The executive order, effective immediately, prohibits gubernatorial appointees from utilizing any confidential information gained from their official capacities to place bets or facilitate such activities for others, including family members or business associates. Governor Newsom explicitly stated that public service should not be a vehicle for personal enrichment, drawing a parallel with accusations of self-enrichment against former President Donald Trump.

Key Takeaways

  • State and federal lawmakers are increasing regulations on prediction markets, focusing on insider trading.
  • California’s Governor has issued an executive order prohibiting officials from using non-public information for prediction market bets.
  • A federal bill, the PREDICT Act, aims to ban members of Congress, federal officials, and their families from trading contracts based on government actions and political events.
  • Major prediction market platforms, Polymarket and Kalshi, are enhancing their internal restrictions and surveillance to combat market manipulation and insider trading.
  • The combined monthly trading volume on Kalshi and Polymarket has reached record highs, surpassing $20 billion.
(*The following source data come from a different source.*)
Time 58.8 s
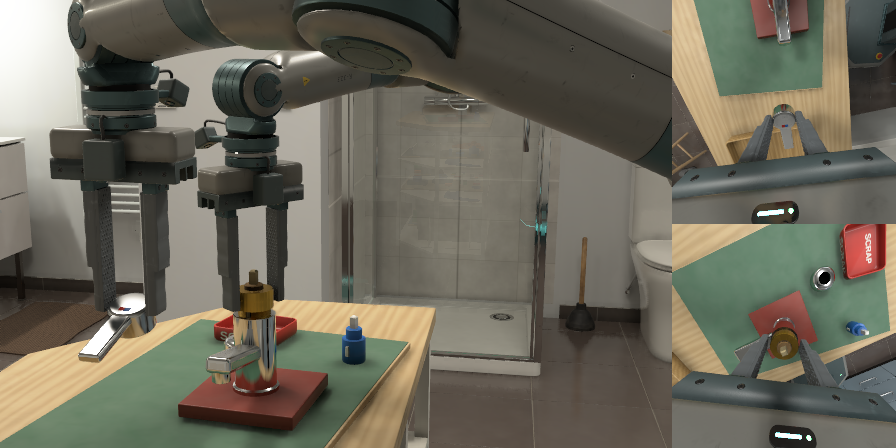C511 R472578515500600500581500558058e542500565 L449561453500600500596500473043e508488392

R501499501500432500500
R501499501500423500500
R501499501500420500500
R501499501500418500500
At the federal level, similar concerns have spurred legislative action. The recently introduced PREDICT Act proposes a ban on trading event contracts tied to political outcomes, policy decisions, and other governmental actions for members of Congress, federal employees, and their immediate families. Violators of this proposed legislation would face the forfeiture of all profits and a penalty equal to 10% of the profits to the U.S. Treasury. This legislative push is reportedly influenced by high-value bets made shortly before significant geopolitical events, such as U.S. military actions in Venezuela and Iran, which are suspected of having been influenced by insider information, potentially yielding millions of dollars for those involved.

In parallel, leading prediction market platforms, including Polymarket and Kalshi, are proactively addressing these regulatory anxieties. Both platforms have introduced new trading restrictions and bolstered their surveillance tools. These measures include limitations on participants who may have direct influence over the events being traded and the reinforcement of existing rules against insider trading and market manipulation. The urgency for these platforms to implement stricter controls is amplified by their substantial growth; data indicates that Kalshi and Polymarket recently exceeded $20 billion in combined monthly trading volume for the first time, marking a seventh consecutive record-breaking month.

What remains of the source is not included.